Don't ask. The weather was 30°C+ outside when I typed this up. 😂
CW: the tiniest amount of spice, and Dream and Hob being insane about each other as usual.
Fae!Dream runs away from home in the middle of winter and ends up on the wrong side of the forest. He has never been here before. The trails are winding and changes directions when he isn't looking, and the trees are indifferent to his plight, refusing to point him towards the fae side of the forest. 'We are too sleepy,' they say. 'Fuck off.'
Soon, though, he comes upon a castle, and he can see that there's light inside. Snow is already falling pretty hard by then, and Dream is so desperate for warmth and shelter that he knocks on the imposing front doors.
It takes a while for someone to answer, but Dream waits. It's a huge castle. He's about to knock again when the door opens and a handsome vampire peeks his head out. When he sees Dream, shivering and hunched over, lips almost blue, he hurriedly opens the door wide and ushers him in.
Dream enters the castle. Despite everything he has learned in his long, long life.
He knows he has to tread carefully. It's common knowledge that fae and vampires don't get along. But he also knows how important inviting someone inside is to vampires, and he doesn't exactly have a choice. He has two options, and they are: 100 percent chance of freezing to death on one hand, and 50 percent chance of being murdered by a vampire on the other.
Although...now that he's looking, he thinks the vampire looks nice, actually. He's currently talking about getting Dream warmed up in front of a fire and getting him some soup, then apologizing right after because there won't be garlic in the soup.

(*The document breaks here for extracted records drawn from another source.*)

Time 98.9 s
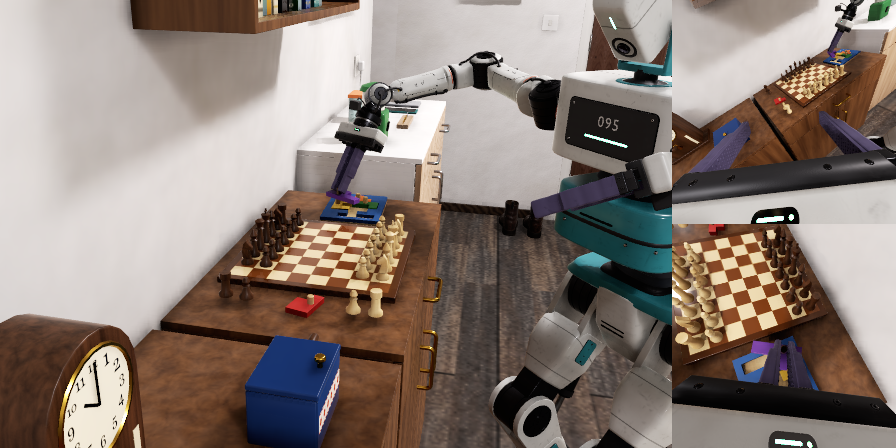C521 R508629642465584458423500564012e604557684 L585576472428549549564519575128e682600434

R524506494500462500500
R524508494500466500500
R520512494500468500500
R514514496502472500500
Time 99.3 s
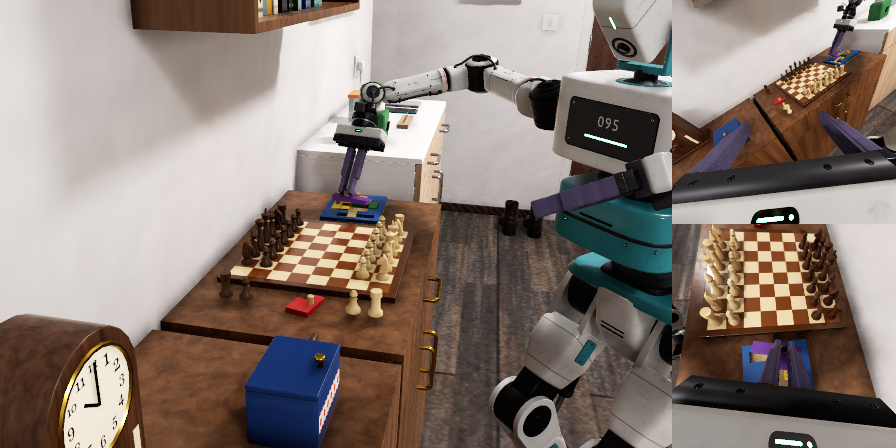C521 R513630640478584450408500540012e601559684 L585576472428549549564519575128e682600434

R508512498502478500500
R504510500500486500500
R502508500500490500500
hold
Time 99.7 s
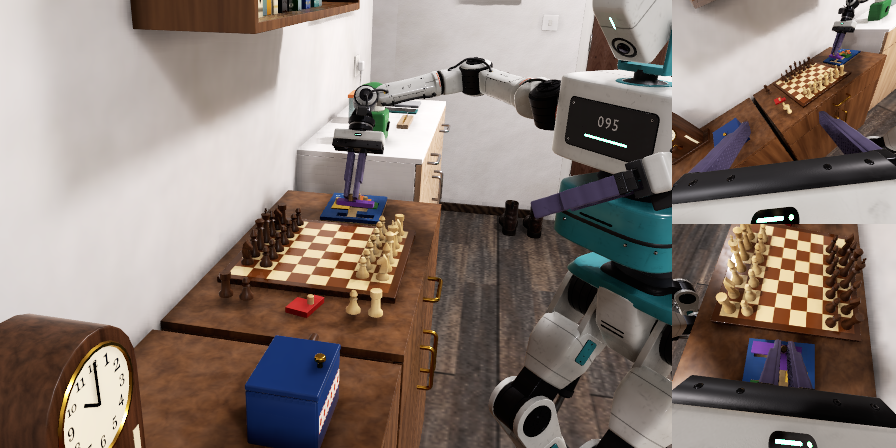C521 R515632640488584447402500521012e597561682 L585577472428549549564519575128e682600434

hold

Dream thinks his voice sounds lovely.
The vampire keeps his promises. Soon, Dream is warm in front of a fireplace, eating creamy vegetable soup. The vampire talks about how he made the soup, and Dream can tell that he's just as nervous as having a fae in his home. But Dream senses no falsehood in his words or in his manners.
Dream is so fucking charmed by him that he (unthinkingly) asks him his name. And then realizes his mistake one second later when the vampire's open features shutter close and his muscles tense.

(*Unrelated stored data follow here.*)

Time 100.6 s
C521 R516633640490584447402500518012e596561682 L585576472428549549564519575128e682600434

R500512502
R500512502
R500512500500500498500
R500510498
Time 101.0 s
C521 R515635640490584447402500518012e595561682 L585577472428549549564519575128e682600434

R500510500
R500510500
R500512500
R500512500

"My name is Dream," Dream offers. He knows he should not give his name. Not his true one, anyway. And yet he does.
If the vampire's goal is to hurt him, he does not need Dream's true name for that. Dream is still weak from running and escaping his bodyguards. If the vampire wants to hurt him, he'll be too weak to fight back.
"Sure," the vampire says, and...yeah, he's right to be suspicious. 'Dream' isn't exactly one of the top 100 baby names for male fae babies. Lord and Lady Endless knew what they were doing when they named their children. "You can call me Hob."
Hob.
His name doesn't taste like a lie, but Dream knows it's not his real name. It's fine. He likes 'Hob.'
"Thank you for offering me shelter," Dream says. He knows he shouldn't show gratitude or else it will bite him in the ass in the future. He does so anyway. "I was running away from home."

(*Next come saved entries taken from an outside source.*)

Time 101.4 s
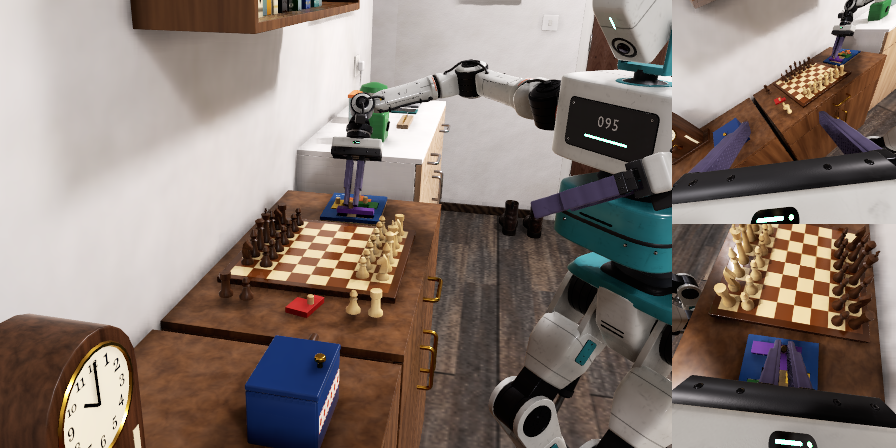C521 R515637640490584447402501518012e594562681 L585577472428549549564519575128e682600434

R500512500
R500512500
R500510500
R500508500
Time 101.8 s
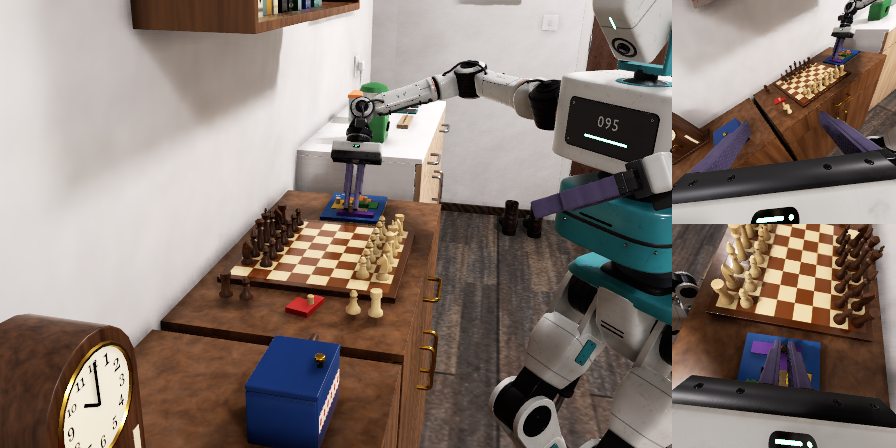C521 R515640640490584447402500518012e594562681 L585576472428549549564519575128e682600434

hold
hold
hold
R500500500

He knows he is under no obligation to speak the truth in its purest form. He has learned how to mislead and twist his words in a way that is still true, but volunteers less information. He does so anyway.
Hob is looking at him intensely, like he is also trying to figure Dream out. "May I ask why?"
And so the whole story falls out of Dream's mouth. It's the first time he has ever talked to anyone about how he is being treated at home, but Hob is respectful and lets him talk. Hob is nice and pours him a glass of water when his voice become hoarse.
Hob is lovely because when Dream starts to break down in the end, telling him all about the entire business with the Burgesses, he takes out a handkerchief and wipes Dream's tears away himself.
"I'm so sorry about everything that has ever happened to you," Hob says in the end, when Dream realizes that he is on Hob's lap, being held. It feels nice. He wants to snuggle up further, but his manners prevent him from doing so. "But I'm glad you've left them for good."
That makes Dream pause, and he shakes his head. "I have not. Technically, I am still under their protection." He looks outside to see heavy snowflakes still drifting down, and an occasional wind gusting through. "I still have to go home."
Hob looks out the window and then back to him incredulously. "In this weather?"
"I have to," Dream insists. "If not..."
"If not?"
Dream looks down at his lap. At Hob's handkerchief that was somehow now in his hands. It's a pretty cream color with the initials R.G. embroidered on the corner. Dream does not think what the initials mean because he doesn't want to pry. Hob's true name is his business alone. But he likes the handkerchief. Perhaps he can keep it as a souvenir of his time at the castle of the handsome vampire. It would be his most prized possession. He will not draw attention to it so Hob will forget to ask him to return it. "If not," Dream says, "I will die before the season turns."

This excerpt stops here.